But what happens when the CD-R itself becomes degraded - possibly from scratches or bad lamination - and cannot be read by the normal file system? Murphy's Law would guarentee that all the backup CD-s were from the same bad batch or were lost, etc. So I am left with a CD that is 90% good, but that ugly 10% prevents me from getting my file.
I remember studying about N-dimentional parity and Hamming codes in Comp Sci class, so I know that it is possible to store a file with signifficant error correction capabilities. But has any such scheme been actually implemented?
I would expect any such scheme to include the ability to adjust the degree of recoverability (size vs. robustness) and to be able to span volumes. Since most physical damage is contiguous, you would hope that the storage would be non-contiguous. And you would think that this would either represent a unique file system or a custom raw storage methodology useable only by the storage aplication.
Thanks for your insights."
You could do raid on a single disk (or, presumably, disc, if you're using a CD). Since you're assuming that most of the media will be good, you simply treat the disc as a collection of, say, ten 70M regions, using nine (or eight) for data and the remaining one (or two) for parity, which would allow for reconstruction of any one (or or two) dammaged regions.
Of course, raid assumes that you errors are self-detecting, but I suspect that this is also true of CD media failure.
Now the trick is to implement it. You could encode it such that it looks like a normal ISO-9660 CD, except for special "garbage" written to the last 70M or so. You would need a special version of mkisofs, as well as special recovery tools.
In theory, you could have mkisofs figure out exactly how much extra space you have left on the CD and use it for parity of each previous block of that size. If you have more than some threshold of free space, it could use more than one parity block for multi-block failure recovery. Then if you cram the disc to within a meg or two of being full, you are still protected from failure, but only if the failure covers a small area.
This sounds like a good project for a data storage class.
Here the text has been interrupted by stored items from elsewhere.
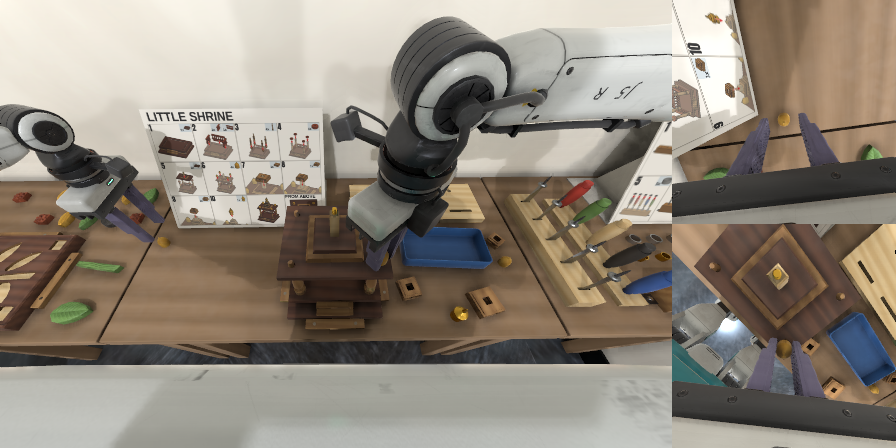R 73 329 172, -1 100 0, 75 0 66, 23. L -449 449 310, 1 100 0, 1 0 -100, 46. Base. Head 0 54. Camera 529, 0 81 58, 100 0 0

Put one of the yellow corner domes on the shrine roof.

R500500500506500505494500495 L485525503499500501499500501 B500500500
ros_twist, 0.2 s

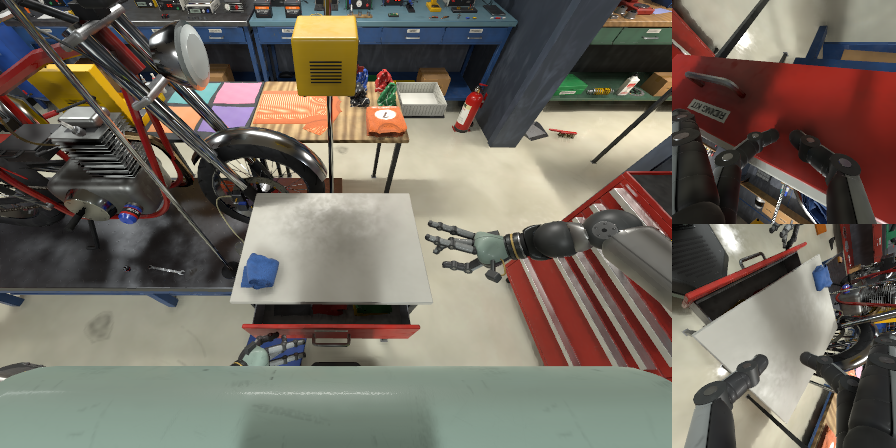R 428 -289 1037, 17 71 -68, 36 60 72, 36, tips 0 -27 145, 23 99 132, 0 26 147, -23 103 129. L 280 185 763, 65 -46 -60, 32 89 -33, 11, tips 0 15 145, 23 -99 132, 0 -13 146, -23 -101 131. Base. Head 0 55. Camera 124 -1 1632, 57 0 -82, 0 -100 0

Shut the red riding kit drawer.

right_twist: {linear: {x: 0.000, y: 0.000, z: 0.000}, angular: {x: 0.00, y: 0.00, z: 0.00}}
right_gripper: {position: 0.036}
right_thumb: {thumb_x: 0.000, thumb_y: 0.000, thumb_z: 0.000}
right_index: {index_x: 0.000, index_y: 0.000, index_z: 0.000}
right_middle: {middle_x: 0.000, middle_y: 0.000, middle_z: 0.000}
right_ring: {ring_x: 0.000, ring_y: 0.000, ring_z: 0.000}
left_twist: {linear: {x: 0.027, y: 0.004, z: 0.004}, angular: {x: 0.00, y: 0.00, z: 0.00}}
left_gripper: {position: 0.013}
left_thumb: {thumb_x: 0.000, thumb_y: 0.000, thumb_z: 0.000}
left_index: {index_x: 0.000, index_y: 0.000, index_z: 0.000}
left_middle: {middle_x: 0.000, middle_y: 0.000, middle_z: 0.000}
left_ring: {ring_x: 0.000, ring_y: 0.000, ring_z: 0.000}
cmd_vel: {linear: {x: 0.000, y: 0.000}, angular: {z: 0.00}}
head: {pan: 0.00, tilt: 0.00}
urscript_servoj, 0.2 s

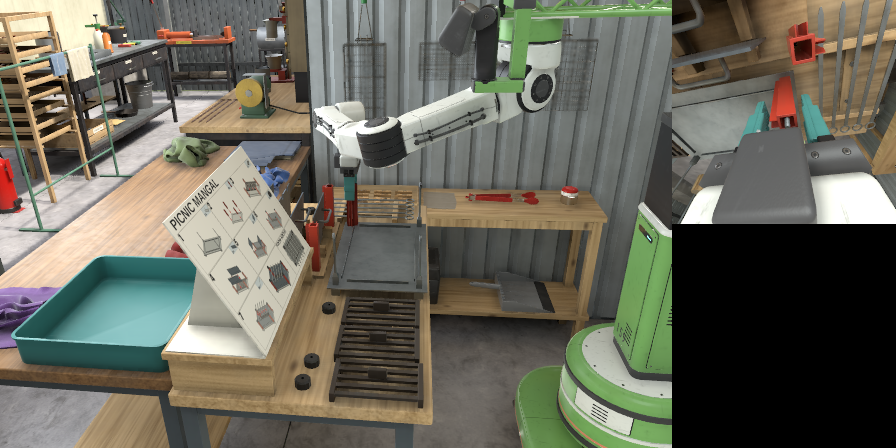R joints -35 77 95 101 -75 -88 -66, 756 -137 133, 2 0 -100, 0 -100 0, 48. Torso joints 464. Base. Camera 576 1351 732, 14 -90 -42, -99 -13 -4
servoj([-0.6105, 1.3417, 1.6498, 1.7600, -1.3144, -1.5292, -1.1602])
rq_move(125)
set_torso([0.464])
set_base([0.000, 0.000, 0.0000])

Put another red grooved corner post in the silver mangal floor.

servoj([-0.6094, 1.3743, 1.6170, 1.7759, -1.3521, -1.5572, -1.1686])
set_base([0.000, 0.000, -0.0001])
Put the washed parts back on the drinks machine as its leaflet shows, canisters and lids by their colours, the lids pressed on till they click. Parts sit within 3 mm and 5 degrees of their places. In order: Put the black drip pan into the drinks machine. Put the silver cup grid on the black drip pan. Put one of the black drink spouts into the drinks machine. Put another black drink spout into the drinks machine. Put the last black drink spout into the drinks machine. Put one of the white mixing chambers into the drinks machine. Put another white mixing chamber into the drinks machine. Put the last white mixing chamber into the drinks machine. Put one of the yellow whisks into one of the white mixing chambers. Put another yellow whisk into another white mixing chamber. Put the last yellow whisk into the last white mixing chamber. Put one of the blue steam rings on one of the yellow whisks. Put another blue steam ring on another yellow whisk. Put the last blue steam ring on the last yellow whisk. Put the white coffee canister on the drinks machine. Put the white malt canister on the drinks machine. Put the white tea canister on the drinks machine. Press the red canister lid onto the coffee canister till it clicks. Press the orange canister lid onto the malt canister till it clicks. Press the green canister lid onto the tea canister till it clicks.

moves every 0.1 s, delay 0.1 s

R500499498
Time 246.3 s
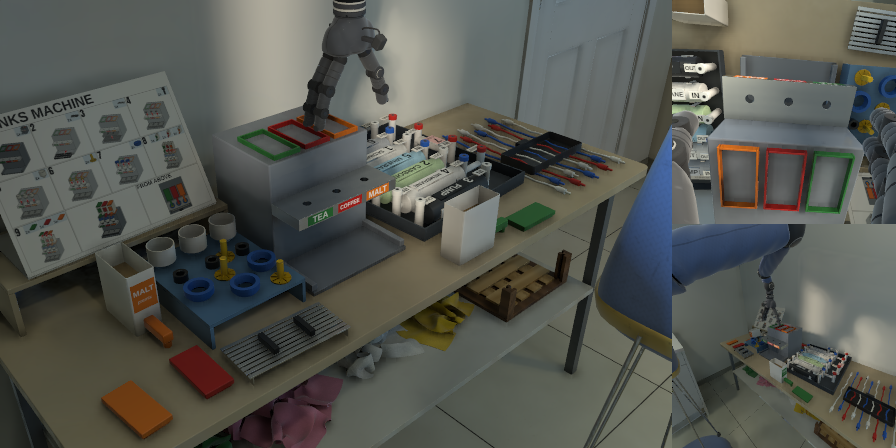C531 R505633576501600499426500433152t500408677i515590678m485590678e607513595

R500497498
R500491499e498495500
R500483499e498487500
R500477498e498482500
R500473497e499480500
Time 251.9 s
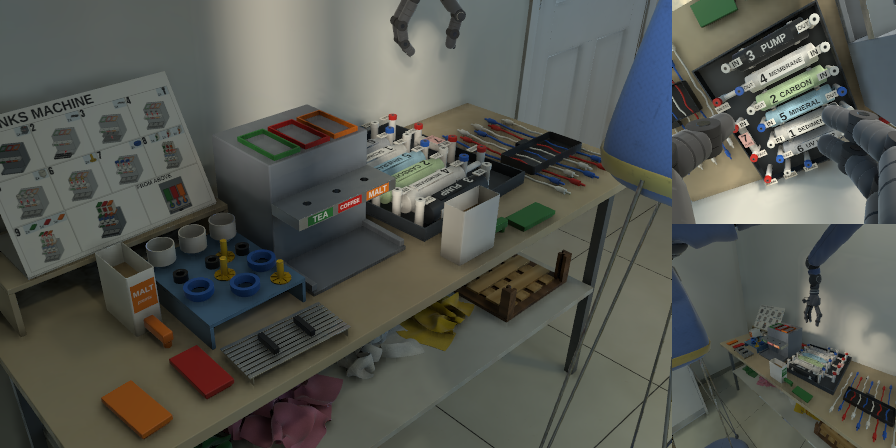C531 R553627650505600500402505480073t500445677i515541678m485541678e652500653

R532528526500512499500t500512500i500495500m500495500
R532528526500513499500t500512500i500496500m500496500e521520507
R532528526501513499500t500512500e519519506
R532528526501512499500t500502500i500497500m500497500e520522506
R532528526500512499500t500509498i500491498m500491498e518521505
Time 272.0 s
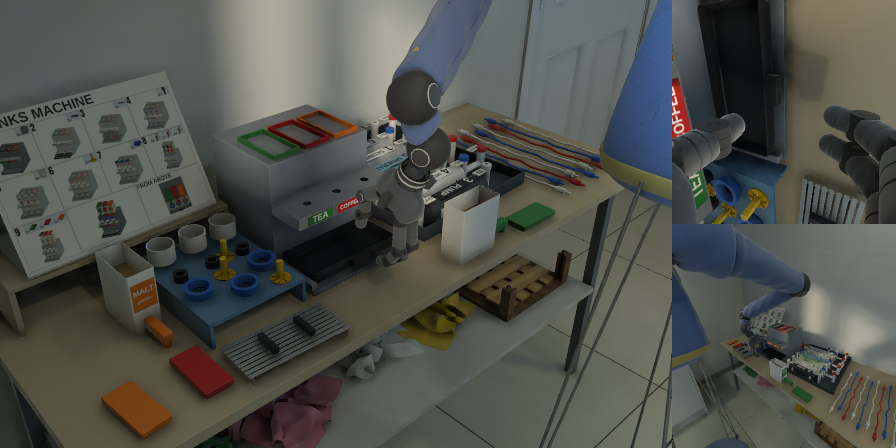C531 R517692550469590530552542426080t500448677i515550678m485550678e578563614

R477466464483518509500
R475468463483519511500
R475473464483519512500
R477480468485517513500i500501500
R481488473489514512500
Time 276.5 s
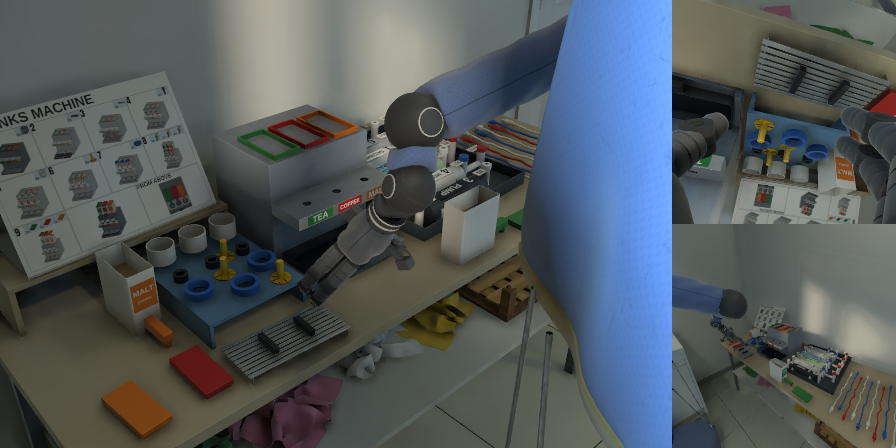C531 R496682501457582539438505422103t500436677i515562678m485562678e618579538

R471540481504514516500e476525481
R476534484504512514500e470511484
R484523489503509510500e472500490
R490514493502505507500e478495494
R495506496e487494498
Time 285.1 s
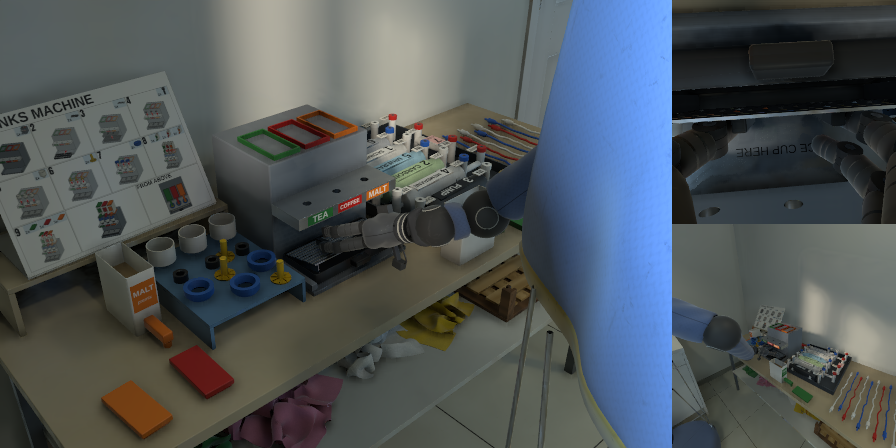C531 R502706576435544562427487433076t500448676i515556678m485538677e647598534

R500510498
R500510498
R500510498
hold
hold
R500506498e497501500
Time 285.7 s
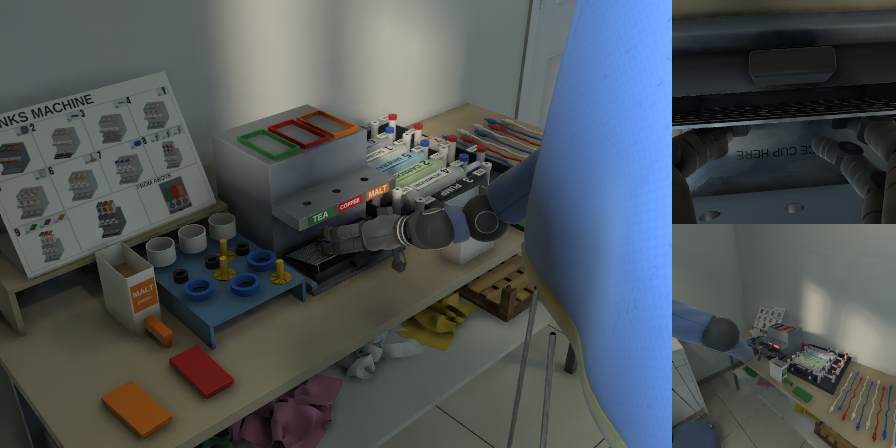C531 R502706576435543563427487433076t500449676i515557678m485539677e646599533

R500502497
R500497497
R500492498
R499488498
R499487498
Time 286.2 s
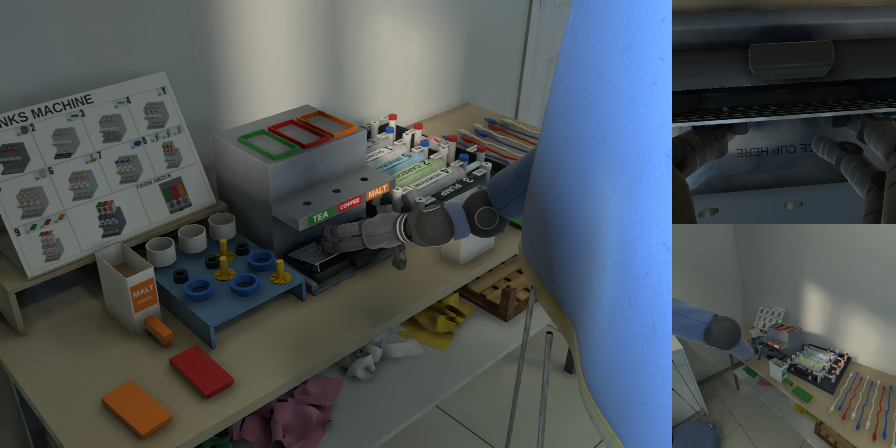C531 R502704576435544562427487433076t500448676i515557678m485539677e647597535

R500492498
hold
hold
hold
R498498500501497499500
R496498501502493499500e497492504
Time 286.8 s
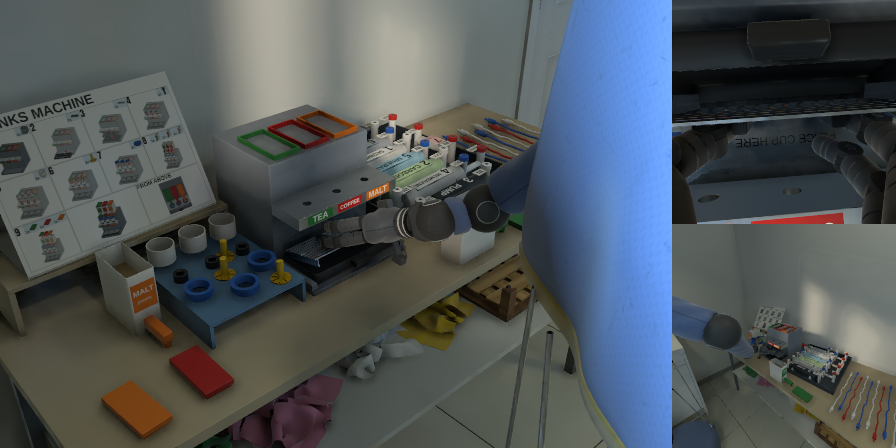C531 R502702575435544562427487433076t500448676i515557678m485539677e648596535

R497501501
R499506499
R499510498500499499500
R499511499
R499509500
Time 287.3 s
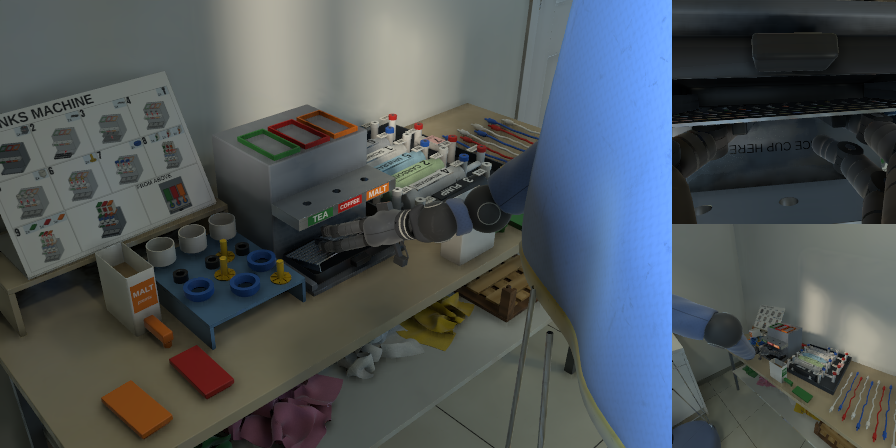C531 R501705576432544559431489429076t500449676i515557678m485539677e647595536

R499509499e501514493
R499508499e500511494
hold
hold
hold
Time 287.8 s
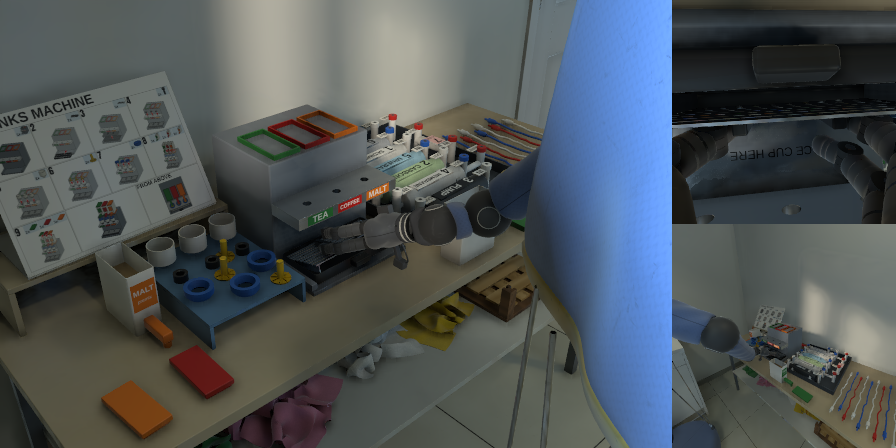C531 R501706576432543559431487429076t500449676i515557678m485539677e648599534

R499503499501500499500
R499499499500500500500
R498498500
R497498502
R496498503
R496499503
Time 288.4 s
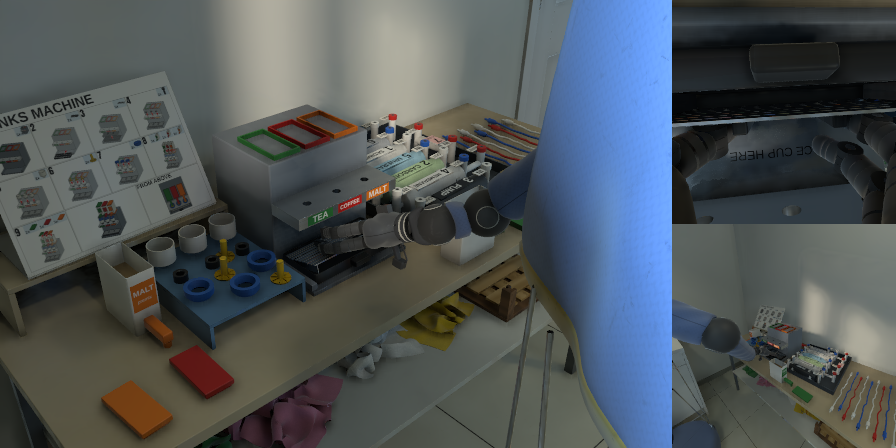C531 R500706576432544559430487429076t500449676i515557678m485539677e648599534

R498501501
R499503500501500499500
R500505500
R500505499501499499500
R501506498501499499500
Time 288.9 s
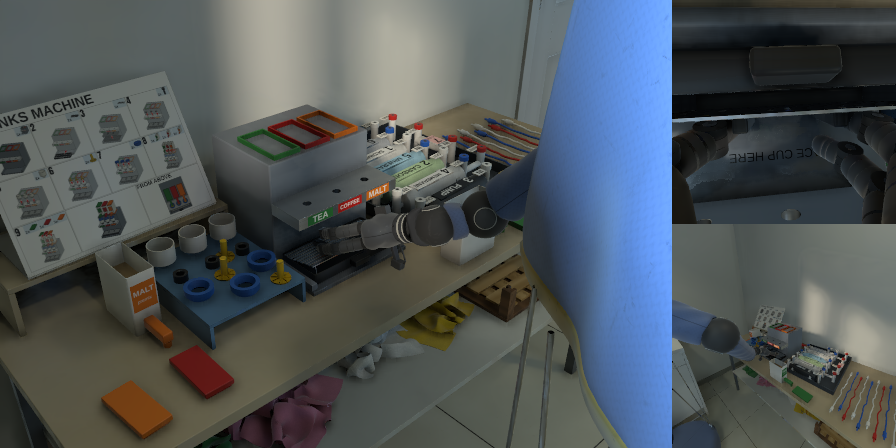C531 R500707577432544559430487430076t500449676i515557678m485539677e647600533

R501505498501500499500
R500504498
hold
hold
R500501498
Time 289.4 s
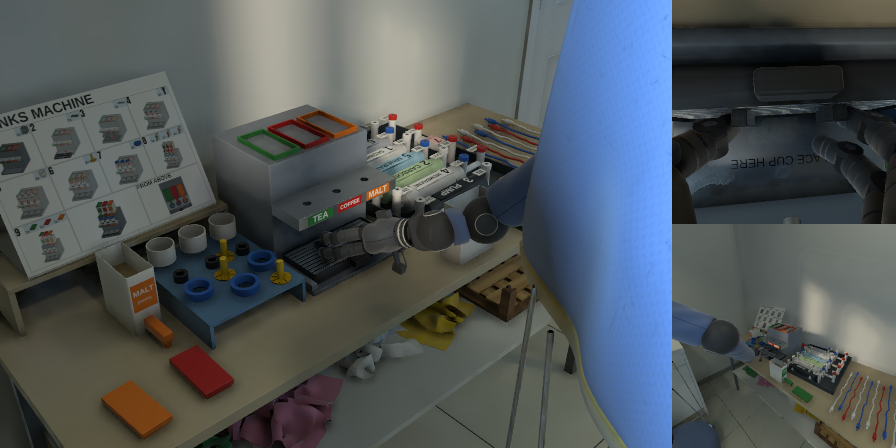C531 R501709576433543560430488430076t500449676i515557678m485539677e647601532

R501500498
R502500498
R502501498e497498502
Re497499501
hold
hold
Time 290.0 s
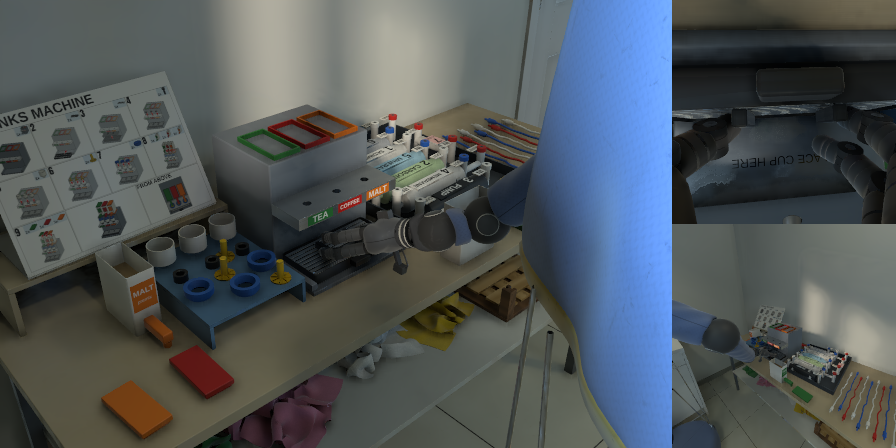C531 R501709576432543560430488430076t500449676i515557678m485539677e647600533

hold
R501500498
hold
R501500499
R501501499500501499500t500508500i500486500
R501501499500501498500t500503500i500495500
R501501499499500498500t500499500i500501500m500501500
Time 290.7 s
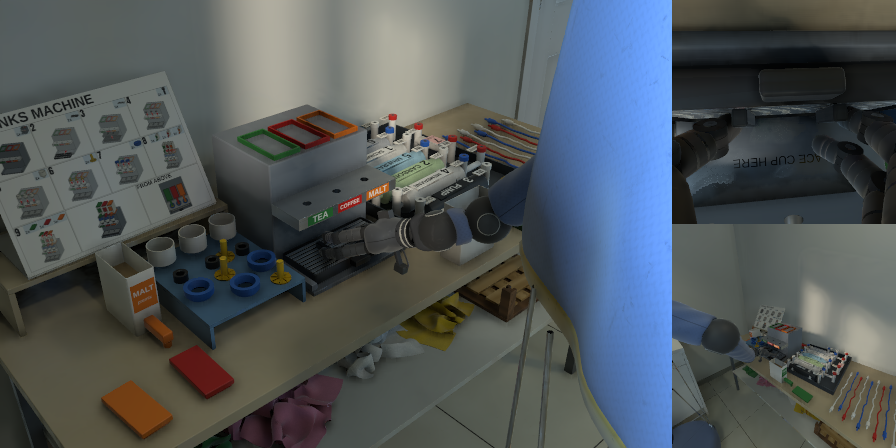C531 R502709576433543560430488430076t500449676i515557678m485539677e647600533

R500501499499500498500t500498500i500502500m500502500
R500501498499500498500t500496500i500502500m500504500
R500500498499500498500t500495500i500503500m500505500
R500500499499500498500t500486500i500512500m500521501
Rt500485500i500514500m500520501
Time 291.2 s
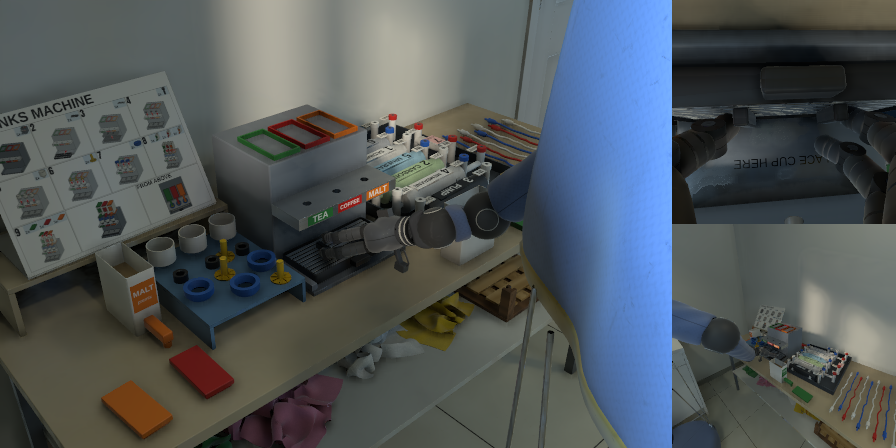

Because of the relatively high failure rates of floppys (in my experience), I would always make duplicate images on disks of an original. First off, if you're using a CDR, buy quality recordable media - if you're using the 100 pack that you bought for $30, I'm just going to laugh at you. Make an ISO of the filesystem you want to burn, then make, say, five copies of it. You might want to check that they are all really identical (using dd to reextract the ISO raw from each disc) otherwise this isn't going to work. So then, say that you are using an archived cd, and its failing reading a particular file, you can 'dd' the image from the cd (turn off the 'terminate on read error', and make sure it puts empty blocks in where it wasnt able to read the data) Just record the data sectors that it couldnt read, and splice them in from one of your copies (all blocks are identical, use 'dd' to extract the ones you need). Rewrite the image to a new disc, and you're done. "But, that seems like an awful lot of work" - And you're right. Chances are that at least one of your five or so discs will work "out of the box" with out splicing needed, but what happens when all of them have issues? A redundant filesystem is a great idea, adding parity so that it "just works" when blocks go bad. But if you're using cdr's, and want ISO9660 filesysem, you get the iso9660 filesysem that doesnt have the parity. The method I outlined above works, I've used it on floppy's, I know others that have used it on DAT tapes, and it will even fit in with the "make lots of copies and send them to relatives" approach you already have.
The only way to be sure you won't loose your data some day under a bizzare set of circumstances is to have infinite coppies of it - unfortionatly this costs infinite money and takes infinte time to acomplish, just a small implementation problem.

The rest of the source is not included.